Advection and Diffusion
Sources: The Physics of Filter Coffee by Jonathan Gagné (2020)
Every molecule of dissolved coffee compound that ends up in your cup traveled there via one or both of two physical transport mechanisms: advection and diffusion. Understanding the distinction explains why temperature, grind size, and brewing method each affect extraction in unique ways.
Advection
Advection is the transport of a dissolved compound with the bulk flow of water — like leaves carried downstream by a river. In percolation brewing (pourover, drip), water flowing through the coffee bed constantly sweeps solubles away from the surfaces of coffee particles.

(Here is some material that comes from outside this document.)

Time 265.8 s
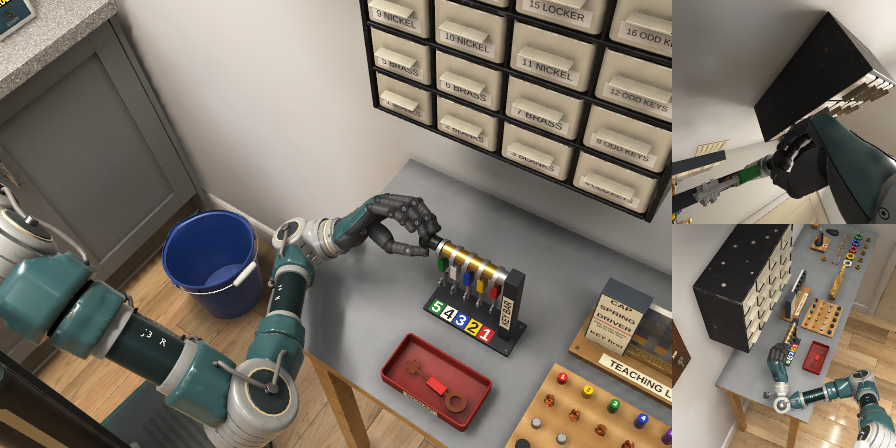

Advection is fast. Once a soluble compound reaches the outer surface of a coffee particle, flowing water carries it into the beverage almost immediately. Advection is therefore not the bottleneck in extraction.
Diffusion
Diffusion is the spontaneous movement of dissolved compounds from regions of higher concentration to regions of lower concentration — driven purely by random thermal motion of molecules. In a still liquid, diffusion always tends toward uniform concentration throughout.

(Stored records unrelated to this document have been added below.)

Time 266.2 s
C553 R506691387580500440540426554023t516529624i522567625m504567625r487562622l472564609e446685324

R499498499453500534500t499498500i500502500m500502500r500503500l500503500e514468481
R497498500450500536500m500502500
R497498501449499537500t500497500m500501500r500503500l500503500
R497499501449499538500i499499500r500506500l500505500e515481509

Inside a coffee particle, solubles are initially at high concentration. At the particle surface, the flowing water keeps concentration low (advection sweeps solubles away). This concentration gradient drives diffusion of solubles outward — from the particle core to the surface — where advection then carries them off.

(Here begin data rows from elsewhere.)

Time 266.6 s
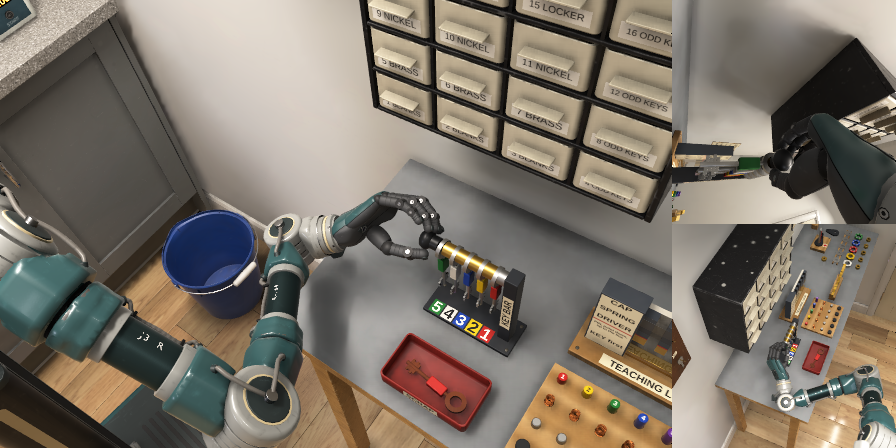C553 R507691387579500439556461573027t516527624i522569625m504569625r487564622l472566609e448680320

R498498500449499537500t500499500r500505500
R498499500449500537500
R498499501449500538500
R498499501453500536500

Diffusion is the rate-limiting step in percolation extraction. The time required for a compound to diffuse from the interior of a particle to its surface is what determines how quickly it can be extracted.
The Diffusion Coefficient
Each chemical compound has a characteristic diffusion coefficient (D), governed by the Einstein-Smoluchowski relation:
D = μ · k_B · T
Where μ is the molecular mobility of the compound, k_B is Boltzmann’s constant, and T is absolute temperature. The key consequences:
- Faster diffusion = compound extracts more readily
- Higher temperature = larger D for all compounds = faster extraction overall
- Different compounds have different mobilities → they extract at different relative rates
Caffeine and trigonelline have high diffusion coefficients and extract readily even from large particles. Coffee oils have very low diffusion coefficients and remain largely trapped inside larger particles. This is why the profile of compounds in the cup depends on particle size and temperature, not just total extraction yield.
How Extraction Happens at the Particle Level
- Water contacts the surface of a coffee particle.
- Broken coffee cells at the surface (fines and outer-layer fragments) are immediately washed out by advection — this is fast.
- Water enters the intact interior cells via pores widened by roasting.
- Interior solubles dissolve and diffuse toward the surface — this is slow.
- As compounds reach the surface, advection carries them away, maintaining the concentration gradient and sustaining diffusion.
Two distinct steps: slow diffusion bringing compounds to the surface, then fast advection once they arrive.
Effect of Temperature on Flavor Profile
Increasing temperature raises D for all compounds, but not equally — it shifts the relative extraction rates. This means two coffees brewed at the same AEY but at different temperatures will have different flavor profiles, because different compounds dominated at different stages.
- Hotter water: higher extraction rate for slow-diffusing compounds (oils, heavier molecules)
- Cooler water: relatively more dominated by fast-diffusing compounds (caffeine, trigonelline)
This explains why temperature and grind size are not interchangeable levers — even when they produce similar AEY, the cup tastes different. See Grind and Pourover Technique.
Percolation vs Immersion
In percolation, fresh water continuously flows around particles → advection keeps the concentration at the particle surface close to zero → diffusion is sustained throughout the brew → efficient extraction.
In immersion (French press, cupping, AeroPress steep), water sits still around the grounds. Diffusion transports solubles from the particle interior to the surface, but without flow, diffusion is also responsible for spreading solubles from the surface into the bulk liquid. As the slurry becomes more concentrated, the gradient driving diffusion weakens and extraction slows progressively.
Practical consequences:
- Immersion brews self-regulate: once the liquid approaches equilibrium with the coffee particles, extraction nearly stops regardless of time → more forgiving, more body
- Percolation brews are more efficient and produce cleaner cups (the bed self-filters undissolved particles)
- Same AEY achieved by percolation vs immersion will taste different: immersion overrepresents fast-diffusing compounds
Relevance to Kaiserblick
For Kaiserblick’s light roast filter coffees, the practical implication is that near-boiling water (99°C) extracts all compound families efficiently and produces a complete flavor expression. Dropping temperature below ~92°C selectively suppresses slower-diffusing compounds, reducing sweetness and body — reducing the full expression of the terroir these coffees represent.
For espresso, where brew times are 25–35 seconds, diffusion dynamics at high pressure are distinct and very fast — see Espresso Extraction.